Les tests au Laboratoire français de gemmologie à Paris, par exemple, sont effectués sans informations sur le propriétaire d'une gemme ou sur l'historique d'extraction de la pierre.

"Nous publions un rapport d'analyse", a déclaré Aurélien Delaunay, le directeur du laboratoire, "basé sur des tests approfondis utilisant des équipements de pointe pour identifier la nature de la pierre, tout traitement pour améliorer sa couleur, et son origine géographique. "

Pourtant, sans une chaîne de contrôle directe et fiable de la mine au laboratoire de test, déterminer l'origine d'une pierre précieuse est une question de jugement. "Seuls le mineur et Dieu savent avec certitude où une pierre a été extraite", a déclaré M. Pardieu.
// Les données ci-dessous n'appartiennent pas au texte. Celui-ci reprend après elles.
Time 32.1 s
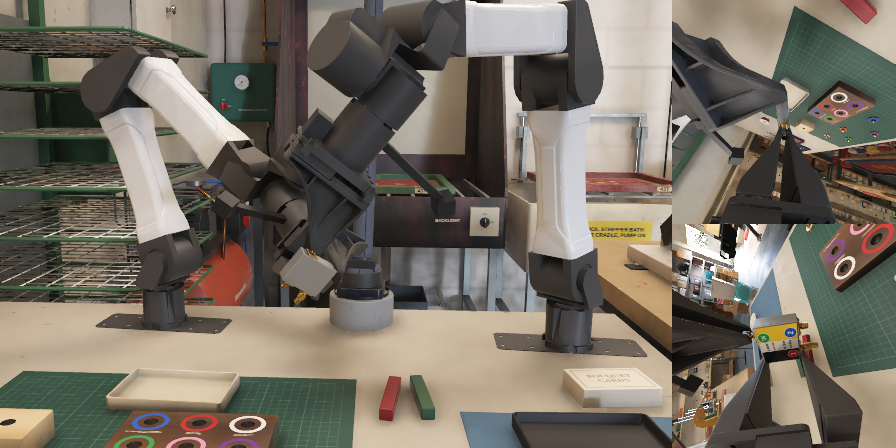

Stefanos Karampelas, gemmologue en chef du laboratoire français, a déclaré : "L'origine est une question d'opinion basée sur notre jugement et notre expérience. Nous nous rapprochons le plus possible de la vérité."

"La difficulté est que les frontières sont poreuses en ce qui concerne les pierres précieuses", a déclaré le Dr Karampelas. "S'il y a un problème avec un pays, une pierre peut être étiquetée du pays voisin. Cela se produit avec des rubis, ou avec des émeraudes d'Afghanistan, si le marché a un problème avec les talibans."
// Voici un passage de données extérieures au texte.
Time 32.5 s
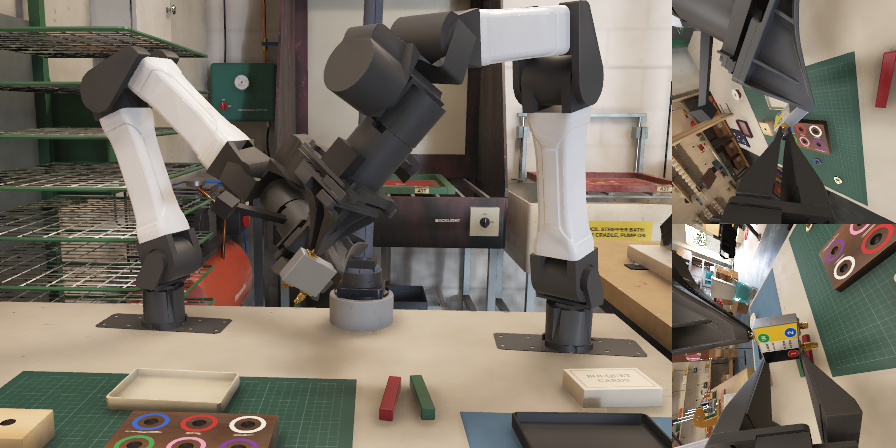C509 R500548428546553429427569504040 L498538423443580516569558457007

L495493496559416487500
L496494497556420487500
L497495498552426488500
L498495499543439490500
Étant donné qu'aucune loi ou réglementation n'exige qu'une transaction de rubis inclue un rapport de laboratoire, il appartient à l'acheteur de se renseigner sur l'origine de la pierre.

"Nous ne sommes pas la police des pierres précieuses", a déclaré M. Delaunay. "Nos rapports sont entièrement transparents afin que les clients sachent ce pour quoi ils paient."